Projects per year
Personal profile
Key Research Interests
My research investigates the development of category learning in infants, and the role language plays in this context. In particular, I am interested in the interaction between word learning and learning about visual referents.
My work combine infant experiments (eye tracking) and computational modelling (e.g. self-organising maps) in order to investigate this question.
I am also a visiting researcher at the Language & Brain Lab, University of Oxford, where I am involved in research looking at morphophonological phenomena in Swedish and Bengali.
As part of the BlikSSt project I collaborate with Gilbert Ambrazaitis (Linnaeus University Växjö, Sweden), Anna Sara H. Romøren (OsloMet, Norway), and Susan Sayehli (University of Stockholm, Sweden) to examine the development of focus prosody in Swedish preschoolers.
Further research projects investigate 2nd language learning and phonological processing / development.
Biography
Nadja Althaus' personal website
Dr.

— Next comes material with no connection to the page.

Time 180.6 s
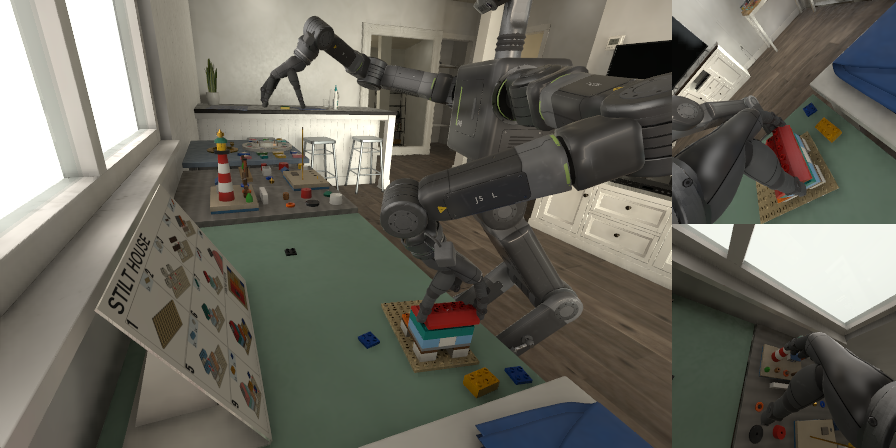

Nadja Althaus joined the School of Psychology at UEA in 2016.
She obtained a Masters Degree in Linguistics, Computer Science and Psychology at the University of Tübingen, Germany, and a PhD in Psychology at the Centre for Brain and Cognitive Development, Birkbeck, University of London, UK.
She took up a lectureship at UEA after postdoctoral work at the University of Oxford, where she held the Winkler Career Development Fellowship at St Hugh's College, and was affiliated with the Department of Experimental Psychology and the Faculty of Linguistics, Philology and Phonetics, University of Oxford.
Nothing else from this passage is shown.